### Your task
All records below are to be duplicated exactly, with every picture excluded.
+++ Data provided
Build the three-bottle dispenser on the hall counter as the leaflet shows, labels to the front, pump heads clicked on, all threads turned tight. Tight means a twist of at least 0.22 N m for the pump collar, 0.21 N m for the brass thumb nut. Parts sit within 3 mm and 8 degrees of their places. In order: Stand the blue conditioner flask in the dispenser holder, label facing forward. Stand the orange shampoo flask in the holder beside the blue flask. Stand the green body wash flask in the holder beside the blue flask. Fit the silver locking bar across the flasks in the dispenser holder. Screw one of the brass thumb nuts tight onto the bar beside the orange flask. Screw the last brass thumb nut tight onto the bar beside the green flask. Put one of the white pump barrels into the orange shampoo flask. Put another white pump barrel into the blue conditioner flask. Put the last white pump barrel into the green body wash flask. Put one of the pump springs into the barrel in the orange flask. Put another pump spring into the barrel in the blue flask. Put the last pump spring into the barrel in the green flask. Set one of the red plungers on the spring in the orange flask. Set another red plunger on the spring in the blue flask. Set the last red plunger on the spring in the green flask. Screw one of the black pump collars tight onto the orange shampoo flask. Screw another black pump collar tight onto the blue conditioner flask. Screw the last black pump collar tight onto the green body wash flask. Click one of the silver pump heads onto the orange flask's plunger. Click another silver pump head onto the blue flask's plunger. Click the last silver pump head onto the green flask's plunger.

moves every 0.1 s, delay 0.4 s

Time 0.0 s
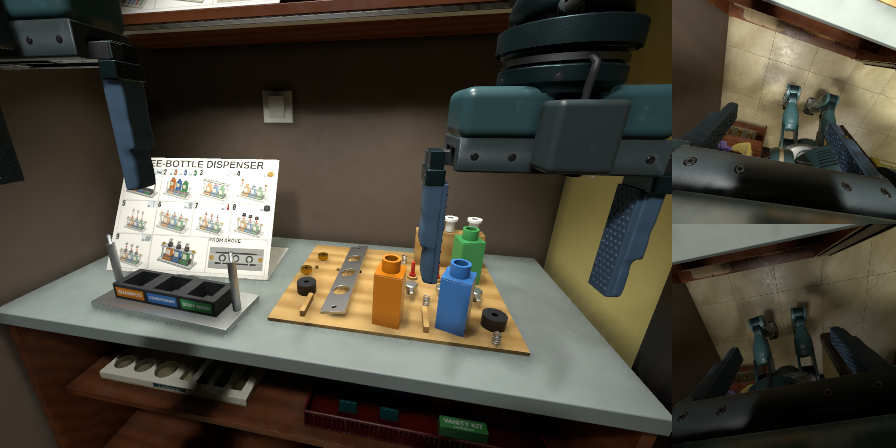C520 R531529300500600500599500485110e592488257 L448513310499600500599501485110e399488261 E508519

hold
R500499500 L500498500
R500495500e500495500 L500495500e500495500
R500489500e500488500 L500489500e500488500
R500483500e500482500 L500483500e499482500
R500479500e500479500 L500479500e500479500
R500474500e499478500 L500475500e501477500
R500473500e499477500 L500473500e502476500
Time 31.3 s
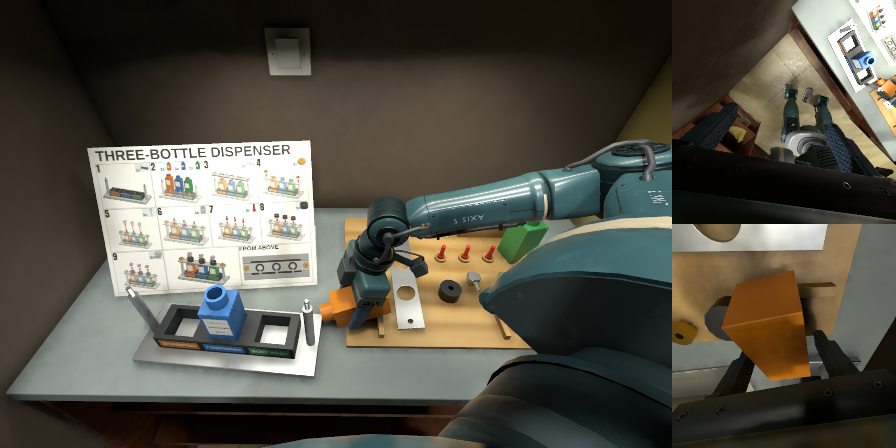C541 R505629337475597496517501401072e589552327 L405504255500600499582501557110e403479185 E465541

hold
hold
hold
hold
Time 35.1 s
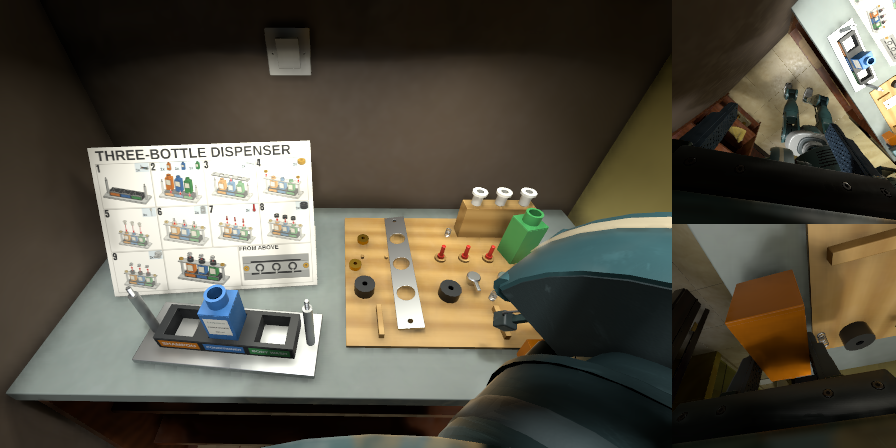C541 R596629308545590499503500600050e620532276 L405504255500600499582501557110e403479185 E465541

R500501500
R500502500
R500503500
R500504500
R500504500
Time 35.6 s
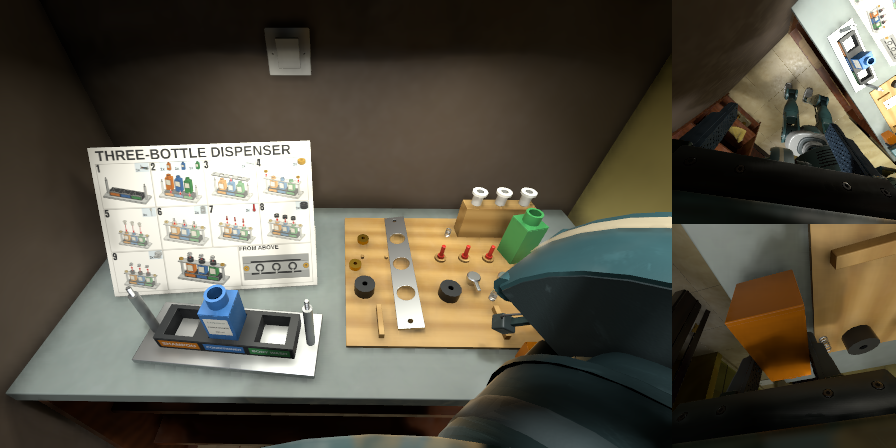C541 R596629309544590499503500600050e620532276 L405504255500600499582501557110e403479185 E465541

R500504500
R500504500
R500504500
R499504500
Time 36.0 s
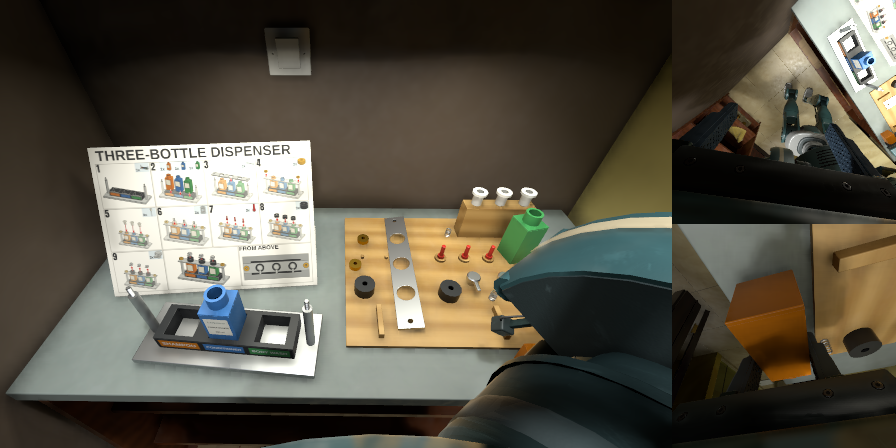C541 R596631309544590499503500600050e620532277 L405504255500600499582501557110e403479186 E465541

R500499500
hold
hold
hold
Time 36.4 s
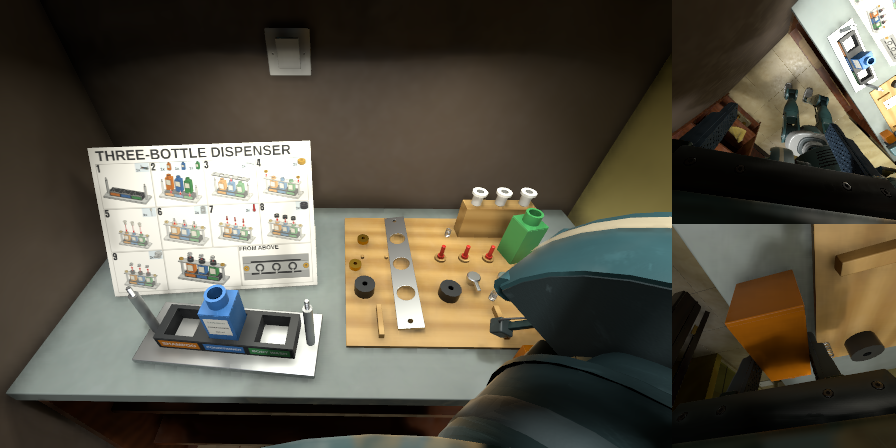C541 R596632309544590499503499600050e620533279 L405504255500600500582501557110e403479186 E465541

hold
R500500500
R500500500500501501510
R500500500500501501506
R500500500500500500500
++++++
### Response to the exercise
Build the three-bottle dispenser on the hall counter as the leaflet shows, labels to the front, pump heads clicked on, all threads turned tight. Tight means a twist of at least 0.22 N m for the pump collar, 0.21 N m for the brass thumb nut. Parts sit within 3 mm and 8 degrees of their places. In order: Stand the blue conditioner flask in the dispenser holder, label facing forward. Stand the orange shampoo flask in the holder beside the blue flask. Stand the green body wash flask in the holder beside the blue flask. Fit the silver locking bar across the flasks in the dispenser holder. Screw one of the brass thumb nuts tight onto the bar beside the orange flask. Screw the last brass thumb nut tight onto the bar beside the green flask. Put one of the white pump barrels into the orange shampoo flask. Put another white pump barrel into the blue conditioner flask. Put the last white pump barrel into the green body wash flask. Put one of the pump springs into the barrel in the orange flask. Put another pump spring into the barrel in the blue flask. Put the last pump spring into the barrel in the green flask. Set one of the red plungers on the spring in the orange flask. Set another red plunger on the spring in the blue flask. Set the last red plunger on the spring in the green flask. Screw one of the black pump collars tight onto the orange shampoo flask. Screw another black pump collar tight onto the blue conditioner flask. Screw the last black pump collar tight onto the green body wash flask. Click one of the silver pump heads onto the orange flask's plunger. Click another silver pump head onto the blue flask's plunger. Click the last silver pump head onto the green flask's plunger.

moves every 0.1 s, delay 0.4 s

Time 0.0 s
C520 R531529300500600500599500485110e592488257 L448513310499600500599501485110e399488261 E508519

hold
R500499500 L500498500
R500495500e500495500 L500495500e500495500
R500489500e500488500 L500489500e500488500
R500483500e500482500 L500483500e499482500
R500479500e500479500 L500479500e500479500
R500474500e499478500 L500475500e501477500
R500473500e499477500 L500473500e502476500
Time 31.3 s
C541 R505629337475597496517501401072e589552327 L405504255500600499582501557110e403479185 E465541

hold
hold
hold
hold
Time 35.1 s
C541 R596629308545590499503500600050e620532276 L405504255500600499582501557110e403479185 E465541

R500501500
R500502500
R500503500
R500504500
R500504500
Time 35.6 s
C541 R596629309544590499503500600050e620532276 L405504255500600499582501557110e403479185 E465541

R500504500
R500504500
R500504500
R499504500
Time 36.0 s
C541 R596631309544590499503500600050e620532277 L405504255500600499582501557110e403479186 E465541

R500499500
hold
hold
hold
Time 36.4 s
C541 R596632309544590499503499600050e620533279 L405504255500600500582501557110e403479186 E465541

hold
R500500500
R500500500500501501510
R500500500500501501506
R500500500500500500500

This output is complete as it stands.